I've been working with Rhino Mocks for a couple of days now and I'm duly impressed. Aside from being generally useful, the Rhino Mocks syntax is mostly natural and some very clever design hacks are used to make it work the way you'd expect it to. (In case you don't know what mocking frameworks are, the subject has been tackled ad nauseam. Just take your pick.)
There is one caveat that is not immediately visible in the Record-Playback syntax, though:
internal interface IFoo { int Bar(); }[Test] [ExpectedException( typeof( InvalidOperationException ), "Type 'System.Object' doesn't match the return type " + "'System.Int32' for method 'IFoo.Bar();'" )] public void TestRecordSyntax_ReturnTypeMismatchBehavior() { MockRepository mocks = new MockRepository(); IFoo mock = mocks.CreateMock<IFoo>(); using ( mocks.Record() ) Expect.Call( mock.Bar() ).Return( new object() ); }
internal interface IFoo { int Bar(); }
[Test] [ExpectedException( typeof( InvalidOperationException ), "Type 'System.Object' doesn't match the return type " + "'System.Int32' for method 'IFoo.Bar();'" )] public void TestRecordSyntax_ReturnTypeMismatchBehavior() { MockRepository mocks = new MockRepository(); IFoo mock = mocks.CreateMock<IFoo>(); using ( mocks.Record() ) Expect.Call( mock.Bar() ).Return( new object() ); }
This simple test merely returns an incorrectly typed return value for the IFoo.Bar method, so with the ExpectedException in place you'd expect it to succeed, but you're in for a surprise:
[failure] RecordPlaybackTests.TestSetup.ConsistentReturnTypeMismatchBehaviorTestCase 'RecordPlaybackTests.TestSetup.ConsistentReturnTypeMismatchBehavior'failed: Exception of type 'MbUnit.Core.Exceptions.ExceptionExpectedMessageMismatchException' was thrown. Expected exception message: "Type 'System.Object' doesn't match the return type 'System.Int32' for method 'IFoo.Bar();'", got "Previous method 'IFoo.Bar();' require a return value or an exception to throw.".

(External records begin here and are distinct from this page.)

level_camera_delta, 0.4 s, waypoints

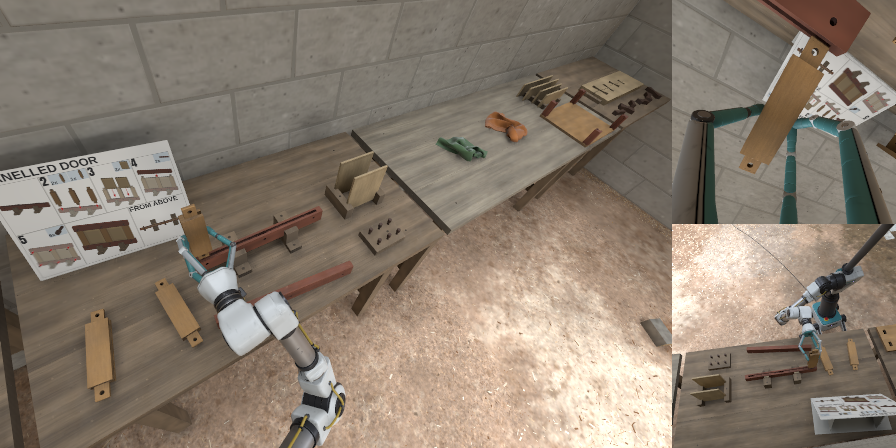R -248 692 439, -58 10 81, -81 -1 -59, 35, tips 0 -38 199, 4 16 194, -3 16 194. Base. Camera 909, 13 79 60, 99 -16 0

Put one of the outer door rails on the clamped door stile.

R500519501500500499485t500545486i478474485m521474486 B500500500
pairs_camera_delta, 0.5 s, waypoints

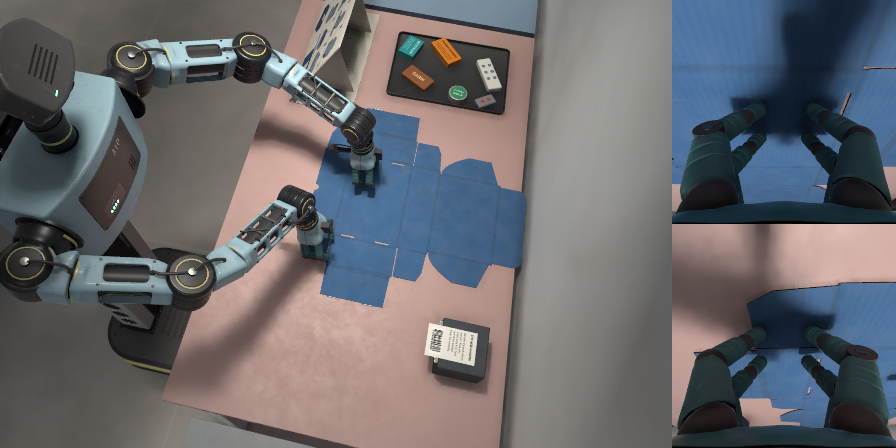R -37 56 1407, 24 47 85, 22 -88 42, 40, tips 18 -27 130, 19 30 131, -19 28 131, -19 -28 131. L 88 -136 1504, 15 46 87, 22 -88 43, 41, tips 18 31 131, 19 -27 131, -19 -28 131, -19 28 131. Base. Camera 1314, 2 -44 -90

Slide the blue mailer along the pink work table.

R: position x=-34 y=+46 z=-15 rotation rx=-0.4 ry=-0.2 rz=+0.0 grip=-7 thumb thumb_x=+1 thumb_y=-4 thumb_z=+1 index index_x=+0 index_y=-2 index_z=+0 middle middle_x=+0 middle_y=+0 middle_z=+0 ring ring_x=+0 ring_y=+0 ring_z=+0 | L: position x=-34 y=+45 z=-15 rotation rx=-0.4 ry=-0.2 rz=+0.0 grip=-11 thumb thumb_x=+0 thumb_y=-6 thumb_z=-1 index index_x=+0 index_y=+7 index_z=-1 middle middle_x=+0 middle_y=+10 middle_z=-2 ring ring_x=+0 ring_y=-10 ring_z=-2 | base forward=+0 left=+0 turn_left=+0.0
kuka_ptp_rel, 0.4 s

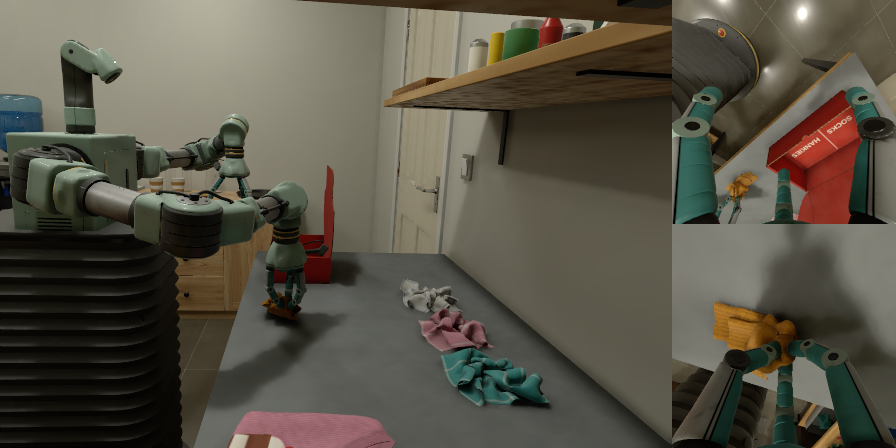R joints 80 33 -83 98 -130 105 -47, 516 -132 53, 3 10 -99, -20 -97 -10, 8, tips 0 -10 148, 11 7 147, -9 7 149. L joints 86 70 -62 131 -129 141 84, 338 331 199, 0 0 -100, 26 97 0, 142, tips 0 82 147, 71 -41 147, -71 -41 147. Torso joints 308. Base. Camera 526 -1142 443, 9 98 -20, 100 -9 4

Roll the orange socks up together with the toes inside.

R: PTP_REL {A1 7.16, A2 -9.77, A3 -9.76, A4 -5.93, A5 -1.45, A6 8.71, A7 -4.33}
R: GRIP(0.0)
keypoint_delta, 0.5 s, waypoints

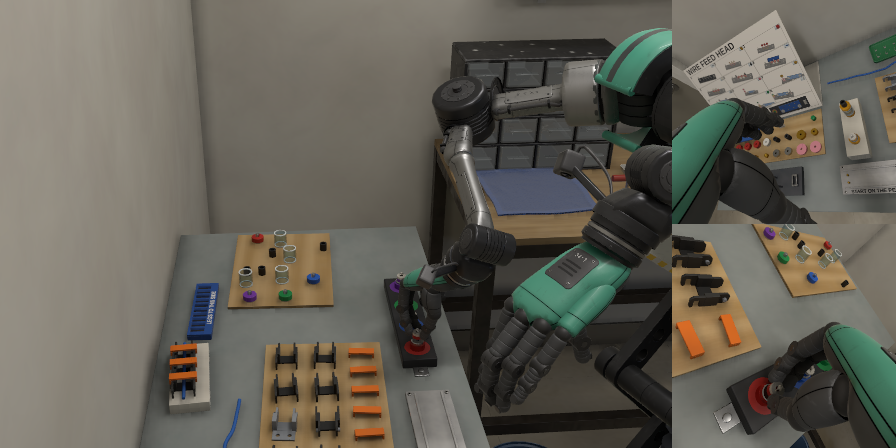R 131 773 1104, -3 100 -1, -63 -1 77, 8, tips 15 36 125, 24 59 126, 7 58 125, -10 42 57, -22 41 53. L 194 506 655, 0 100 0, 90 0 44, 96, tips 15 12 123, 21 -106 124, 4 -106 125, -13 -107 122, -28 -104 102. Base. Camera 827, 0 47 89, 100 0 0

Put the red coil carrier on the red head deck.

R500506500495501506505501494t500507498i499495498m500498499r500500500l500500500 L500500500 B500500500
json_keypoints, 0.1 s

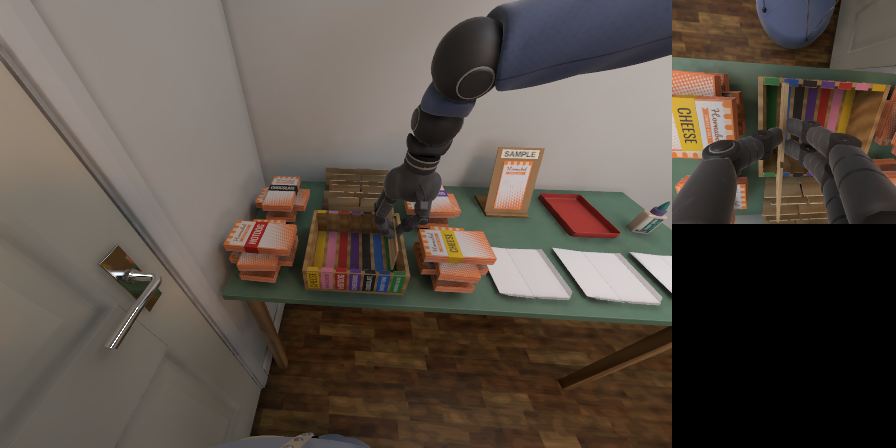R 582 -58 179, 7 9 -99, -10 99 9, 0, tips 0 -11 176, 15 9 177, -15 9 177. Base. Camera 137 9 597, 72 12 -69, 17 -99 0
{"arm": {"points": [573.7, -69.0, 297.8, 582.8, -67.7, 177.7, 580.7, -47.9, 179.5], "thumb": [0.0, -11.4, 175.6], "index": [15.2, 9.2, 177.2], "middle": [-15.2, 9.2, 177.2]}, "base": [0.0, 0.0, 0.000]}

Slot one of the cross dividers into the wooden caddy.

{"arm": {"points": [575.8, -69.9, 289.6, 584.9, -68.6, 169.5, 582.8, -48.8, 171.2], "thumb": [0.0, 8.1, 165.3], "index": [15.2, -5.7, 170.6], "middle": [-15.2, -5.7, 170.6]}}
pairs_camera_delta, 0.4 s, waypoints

To understand this, consider the following flow:
This is in fact how I first encountered this behavior, however there are several scenarios where this can happen. One example: setting up a return value that throws an exception on construction, possibly due to invalid arguments, causes the same behavior thereby masking the true cause of the error.
An alternative syntax suggested by Ayende (author of Rhino Mocks) is:
With.Mocks( delegate { Expect.Call( mock.Bar() ).Return( new object() ); } );
Aside from the esthetical aspect (i.e. butt-ugly), this syntax introduces a minor issue: you cannot Edit-and-Continue methods with anonymous delegates. This may not be a big deal for test code but it's worth noting.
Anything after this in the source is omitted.